There are days when I hardly think of her. There are days when I never think of her at all. Then there are days when I am completely consumed with wonder and confusion. Today is one of those days. Today, instead of working on my piles of paperwork that continues to grow, I find myself checking all of these random websites that have post after post of someone begging to find someone else. Someone that they once knew even if it was for just a short time.
I have known my whole life that I was adopted--"special" as my mother called it. She told me since I was a small child that I was carried in another lady's tummy. My mom told me that she chose me. It always made me feel good about myself. In fact, I used to say to my brother-- "mom was STUCK with you, but she CHOSE me." It was a fight he couldn't win. I was special and he wasn't. At least in my mind.
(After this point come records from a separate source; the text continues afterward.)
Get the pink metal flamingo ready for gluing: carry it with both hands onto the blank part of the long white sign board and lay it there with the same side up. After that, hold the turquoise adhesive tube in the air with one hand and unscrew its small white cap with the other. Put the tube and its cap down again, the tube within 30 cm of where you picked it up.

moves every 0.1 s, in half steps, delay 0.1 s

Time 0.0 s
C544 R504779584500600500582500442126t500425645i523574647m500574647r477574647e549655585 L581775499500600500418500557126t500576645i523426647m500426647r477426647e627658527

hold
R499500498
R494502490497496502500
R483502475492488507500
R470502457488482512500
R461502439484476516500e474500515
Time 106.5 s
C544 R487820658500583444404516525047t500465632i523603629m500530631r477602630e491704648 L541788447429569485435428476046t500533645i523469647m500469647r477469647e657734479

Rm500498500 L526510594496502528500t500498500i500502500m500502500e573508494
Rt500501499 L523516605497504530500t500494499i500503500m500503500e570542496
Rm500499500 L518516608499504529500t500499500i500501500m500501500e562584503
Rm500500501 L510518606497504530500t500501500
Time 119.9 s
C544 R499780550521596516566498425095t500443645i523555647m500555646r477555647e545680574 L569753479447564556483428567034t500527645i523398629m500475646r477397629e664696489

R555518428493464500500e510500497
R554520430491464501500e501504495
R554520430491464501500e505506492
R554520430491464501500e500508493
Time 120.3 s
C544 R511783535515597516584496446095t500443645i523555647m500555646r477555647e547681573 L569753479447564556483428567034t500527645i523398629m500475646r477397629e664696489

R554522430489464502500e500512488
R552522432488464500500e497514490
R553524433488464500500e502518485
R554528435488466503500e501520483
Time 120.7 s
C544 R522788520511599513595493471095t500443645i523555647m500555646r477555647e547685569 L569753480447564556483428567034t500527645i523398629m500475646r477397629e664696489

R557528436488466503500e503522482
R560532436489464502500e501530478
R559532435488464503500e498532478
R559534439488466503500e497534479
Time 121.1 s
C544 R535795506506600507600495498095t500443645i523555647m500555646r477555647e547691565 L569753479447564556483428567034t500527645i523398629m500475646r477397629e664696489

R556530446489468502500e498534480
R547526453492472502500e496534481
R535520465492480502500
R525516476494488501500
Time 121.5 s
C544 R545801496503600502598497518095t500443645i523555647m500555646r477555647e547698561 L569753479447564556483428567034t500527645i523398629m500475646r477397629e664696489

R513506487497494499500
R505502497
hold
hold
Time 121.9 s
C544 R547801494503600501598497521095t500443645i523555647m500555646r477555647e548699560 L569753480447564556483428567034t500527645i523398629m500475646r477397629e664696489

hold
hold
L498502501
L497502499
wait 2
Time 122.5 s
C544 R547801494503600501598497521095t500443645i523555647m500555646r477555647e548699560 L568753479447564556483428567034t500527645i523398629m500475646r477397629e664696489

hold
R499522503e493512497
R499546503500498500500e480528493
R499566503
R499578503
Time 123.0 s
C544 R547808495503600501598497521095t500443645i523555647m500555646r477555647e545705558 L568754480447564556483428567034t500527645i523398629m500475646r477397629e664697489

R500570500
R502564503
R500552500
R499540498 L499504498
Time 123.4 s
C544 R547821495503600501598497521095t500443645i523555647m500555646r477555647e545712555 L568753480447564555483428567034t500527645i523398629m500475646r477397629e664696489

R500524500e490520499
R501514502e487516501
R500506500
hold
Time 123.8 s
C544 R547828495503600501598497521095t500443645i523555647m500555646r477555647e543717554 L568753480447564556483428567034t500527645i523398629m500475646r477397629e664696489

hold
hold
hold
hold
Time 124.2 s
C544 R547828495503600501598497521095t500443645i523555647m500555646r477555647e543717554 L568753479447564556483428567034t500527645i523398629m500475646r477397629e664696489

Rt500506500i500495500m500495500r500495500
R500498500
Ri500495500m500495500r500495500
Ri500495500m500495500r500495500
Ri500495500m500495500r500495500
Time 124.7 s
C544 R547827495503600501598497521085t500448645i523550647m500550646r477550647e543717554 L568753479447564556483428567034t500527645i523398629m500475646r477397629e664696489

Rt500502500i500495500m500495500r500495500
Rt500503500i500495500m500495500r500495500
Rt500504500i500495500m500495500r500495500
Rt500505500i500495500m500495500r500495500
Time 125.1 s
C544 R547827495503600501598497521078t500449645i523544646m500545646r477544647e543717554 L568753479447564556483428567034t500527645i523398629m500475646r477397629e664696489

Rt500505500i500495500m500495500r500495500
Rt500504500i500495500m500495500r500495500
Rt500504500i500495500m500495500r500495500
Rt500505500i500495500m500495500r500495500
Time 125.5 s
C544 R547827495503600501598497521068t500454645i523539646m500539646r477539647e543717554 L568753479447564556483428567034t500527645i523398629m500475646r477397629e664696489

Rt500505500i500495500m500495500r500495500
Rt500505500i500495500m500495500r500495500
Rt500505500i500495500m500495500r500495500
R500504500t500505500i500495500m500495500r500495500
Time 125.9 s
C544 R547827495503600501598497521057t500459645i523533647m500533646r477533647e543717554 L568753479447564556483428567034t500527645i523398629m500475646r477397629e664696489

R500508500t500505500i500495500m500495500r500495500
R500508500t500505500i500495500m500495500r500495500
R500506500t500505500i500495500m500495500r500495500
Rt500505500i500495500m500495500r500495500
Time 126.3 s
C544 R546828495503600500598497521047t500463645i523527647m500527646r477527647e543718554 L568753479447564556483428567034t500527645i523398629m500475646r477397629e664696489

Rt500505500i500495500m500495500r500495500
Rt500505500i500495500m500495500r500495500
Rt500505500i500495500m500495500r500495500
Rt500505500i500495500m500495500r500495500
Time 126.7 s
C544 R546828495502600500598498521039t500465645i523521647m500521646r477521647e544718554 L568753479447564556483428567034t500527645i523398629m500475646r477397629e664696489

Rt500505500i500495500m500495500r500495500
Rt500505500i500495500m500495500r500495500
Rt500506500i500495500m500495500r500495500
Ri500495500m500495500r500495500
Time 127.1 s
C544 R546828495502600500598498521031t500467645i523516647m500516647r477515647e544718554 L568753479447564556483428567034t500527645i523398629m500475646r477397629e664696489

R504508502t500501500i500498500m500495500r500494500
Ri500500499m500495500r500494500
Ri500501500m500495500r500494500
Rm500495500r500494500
It wasn't until I got older that I realized there actually was someone else out in the world who could have been my mother. Before I go any further I want to make something clear... I know that the Lord blessed me greatly by putting me in a home with a woman who cares for me more than anything in the world. She has always been good to me and done everything that she could for me, and I love her...she IS my mother.
But there has always been this spot on my heart. It is more like a shadow, if you will. A spot that literally aches every now and then.
I don't really know what I would hope to find if I ever searched for her. I don't know that I would really want a relationship. I might. More than anything I know that I just want closure. I want to know the reason she did it. I want to know what it was like to give up a baby. I want to know if she thinks about me like I think about her. I want to know if she has any other children. I just want to know what she looks like, for crying out loud.
As the years go by, I have more trouble coming up with reasons why I shouldn't search for her. But there is always one reason I keep coming back to. That reason is the woman who raised me. I feel like she deserves to always be my mother. And I think part of me is afraid that if I do find her, my attention would be divided. I don't want that for her. She doesn't deserve that.